In preparing for a panel discussion about Martin Luther King, Jr., I re-read the sermon that he delivered at the Riverside Church in New York City. The sermon is titled, “Why I Am Opposed to the War in Vietnam,” and it took place on April 4, 1967, one year to the day before King’s assassination.

Dr. King was cautioned by many of his advisors not to give that sermon because it was sure to alienate influential supporters of the civil rights movement, including President Lyndon Johnson. Nonetheless, King spoke out.

He gave a powerful and eloquent sermon, one well worth reflecting on, particularly in light of the new Ken Burns and Lynn Novick ten-part documentary on the war in Vietnam. I’ll review below some of the lines in King’s sermon that jumped out at me

Dr. King said, “I see this war as an unjust, evil and futile war. I preach to you today on the war in Vietnam because my conscience leaves me with no other choice.” Dr. King is speaking truth to power in naming the war for what it was — “unjust, evil and futile.” King was a great leader because he led from his conscience and, in doing so, inspired and empowered others to do so.

Dr. King explained the reasons he would not keep silent about the war. “I agree with Dante, that the hottest places in hell are reserved for those who in a period of moral crisis maintain their neutrality,” he stated. “There comes a time when silence becomes betrayal.”

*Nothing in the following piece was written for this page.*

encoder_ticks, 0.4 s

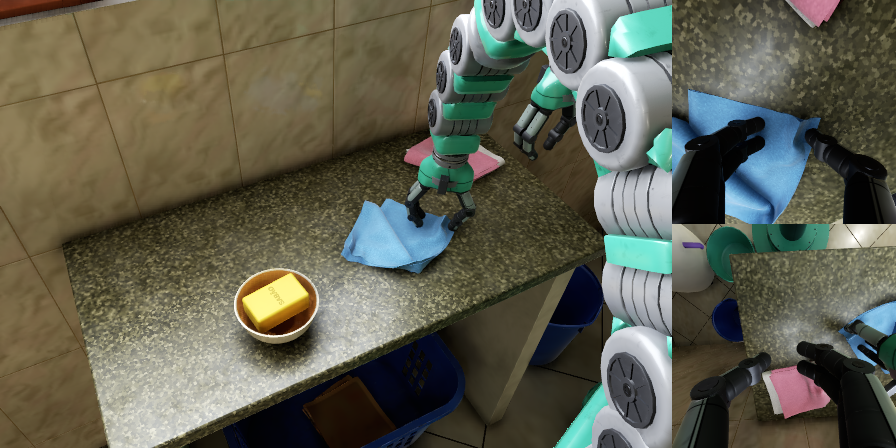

In this Vietnam sermon, Dr. King referred to the American government as “…the greatest purveyor of violence in the world today.” Now, 50 years after King spoke these words, this remains true, as the U.S. continues to pursue two long wars in Afghanistan and Iraq, and other smaller wars.

King offered a solution to the problems confronting the American society that resulted in violence. He argued, “We must rapidly begin the shift from a thing-oriented society to a person-oriented society. When machines and computers, profit motives and property rights are considered more important than people, the giant triplets of racism, militarism and economic exploitation are incapable of being conquered.”

Dr. King was committed to building a people-oriented society and a world in which racism, militarism and economic exploitation were overcome by people of goodwill and their nonviolent resistance. King’s conscience guided him to speak out against these three interrelated evils.

King warned, “A nation that continues year after year to spend more money on military defense than on programs of social uplift is approaching spiritual death.” I can only imagine how distraught he would be to have heard Donald Trump brag in his recent speech to the United Nations that the U.S. would be spending $700 billion on “defense” in the next year. Dr. King would also have been dismayed to have heard Trump taunting the North Korean leader, Kim Jong-un.

Throughout his life, despite many setbacks in his quest for social and economic justice, Dr. King managed to keep his faith alive: “I haven’t lost faith,” he said, “because the arc of the moral universe is long, but it bends toward justice.”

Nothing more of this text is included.